- Died: 4 October 1734
- Occupation: Physician

= James Augustus Blondel =

French physician

James Augustus Blondel (died 4 October 1734) was a French physician.

==Biography==
Blondel was a native of Paris, and received his medical education at Leyden, where he graduated M.D. 17 July 1692, his thesis, which was published, being ‘Dissertatio de Crisibus.’ He settled as a physician in London, and was admitted licentiate of the College of Physicians 26 March 1711. In 1720, he published anonymously ‘The Strength of Imagination of Pregnant Women Examined, and the opinion that marks and deformities in children arise from thence, demonstrated to be a vulgar error.' To this work Dr.
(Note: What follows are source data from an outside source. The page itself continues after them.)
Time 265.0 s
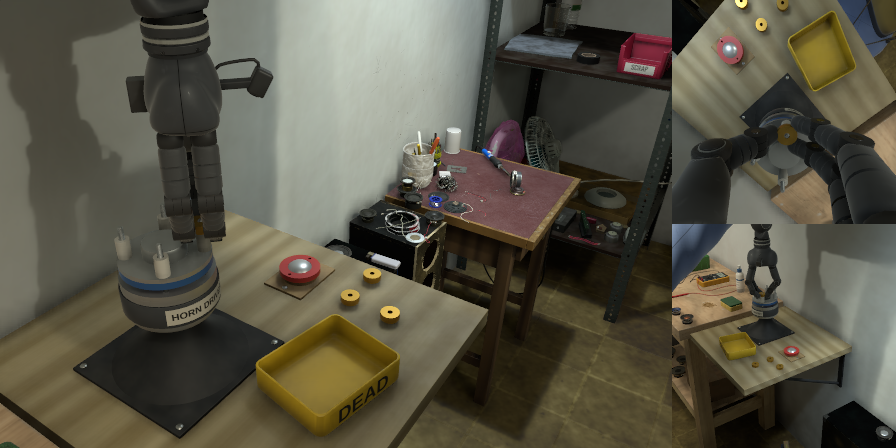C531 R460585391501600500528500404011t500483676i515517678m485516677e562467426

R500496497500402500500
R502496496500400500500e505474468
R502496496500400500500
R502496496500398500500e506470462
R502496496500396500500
Daniel Turner replied in the twelfth chapter of his treatise on the ‘Diseases of the Skin,' and he returned to the subject in his treatise on ‘Gleets.' In answer to the statements of Turner, Blondel published in 1729 ‘The Power of the Mother's Imagination over the Fœtus examined, in reply to Dr. Turner.’ This pamphlet, to which Dr. Turner wrote a special reply, was published in French at Leyden in 1737, in Dutch at Rotterdam in 1737, and in German at Strasbourg in 1756. He died 4 October 1734, and was buried at Stepney.